Spiny giant frog
- Conservation status: Critically Endangered (IUCN 3.1)

Scientific classification
- Kingdom: Animalia
- Phylum: Chordata
- Class: Amphibia
- Order: Anura
- Family: Eleutherodactylidae
- Genus: Eleutherodactylus
- Subgenus: Pelorius
- Species: E. nortoni
- Binomial name: Eleutherodactylus nortoni Schwartz, 1976

= Spiny giant frog =

- Authority: Schwartz, 1976
- Conservation status: CR

Species of frog endemic to Hispaniola

The spiny giant frog or Norton's robber frog (Eleutherodactylus nortoni) is a species of frog in the family Eleutherodactylidae. It is named after James W. Norton who accompanied Albert Schwartz in his 1974 expedition to Hispaniola and collected the holotype.
==Distribution==
It is endemic to Hispaniola and known from the Massif de la Hotte, Massif de la Selle, and Sierra de Baoruco, occurring in both the Dominican Republic and Haiti.
==Description==
The five adult males in the type series measure 52–66 mm in snout–vent length.

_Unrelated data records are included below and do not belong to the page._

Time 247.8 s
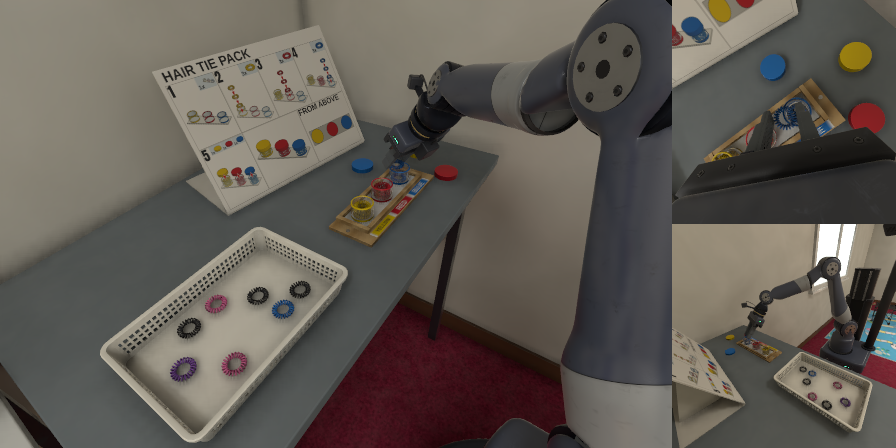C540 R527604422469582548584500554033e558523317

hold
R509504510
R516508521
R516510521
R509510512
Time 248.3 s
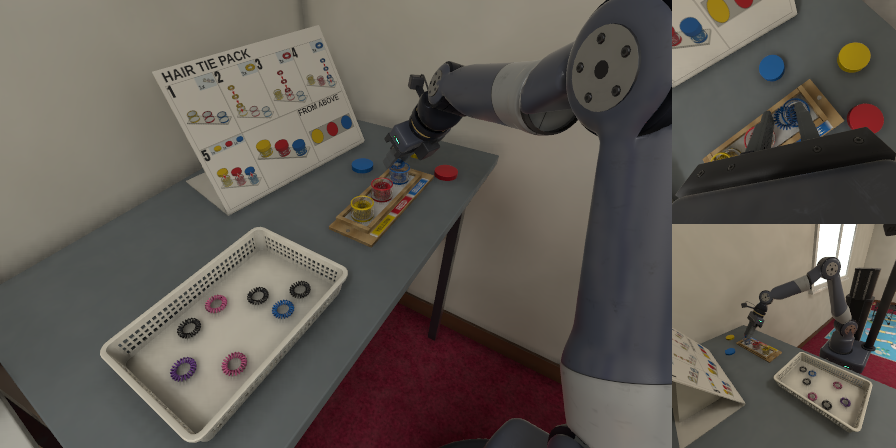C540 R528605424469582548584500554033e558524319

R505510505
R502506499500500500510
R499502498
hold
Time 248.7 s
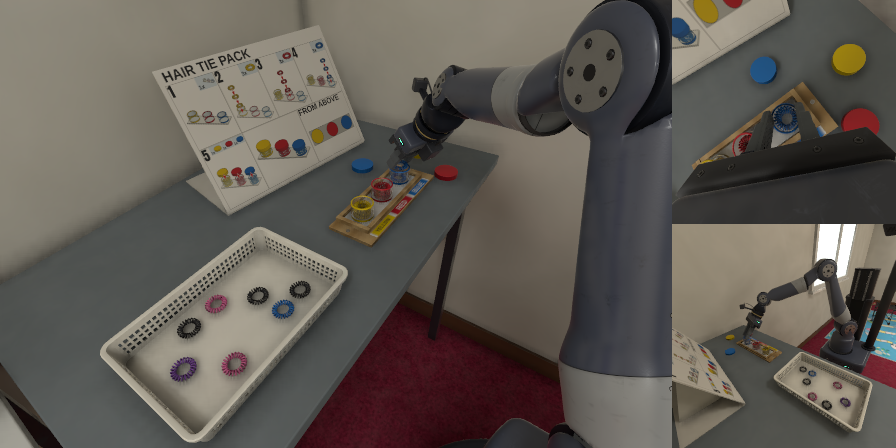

The colouration is green with darker green, irregular blotches. These blotches become nearly diagonal laterally. The fore- and hindlimbs have subcircular blotches; the thighs have three bars.

The male advertisement call is a series of about five rising glissando trills, ending in a semi-whistle.

==Habitat and conservation==
The species' natural habitats are sinkhole caves in upland broadleaf forest and forest remnants at elevations of 576–1515 m above sea level. Males are calling from tall vegetation and rocks. Once considered locally not rare, Eleutherodactylus nortoni is now uncommon and assessed as "critically endangered".

== Threats ==

=== Haiti ===
In Haiti, the primary threat to the environment is ongoing habitat destruction, primarily attributed to charcoal production, small-scale agriculture, and agro-industrial farming. This degradation of natural habitats is occurring even within protected areas.

=== Sierra de Bahoruco region of the Dominican Republic ===
In Sierra de Bahoruco National Park of the Dominican Republic, deforestation, driven by charcoal production and agro-industry practices, particularly for avocado cultivation. Both natural and human-induced fires are becoming more frequent, particularly in dry years.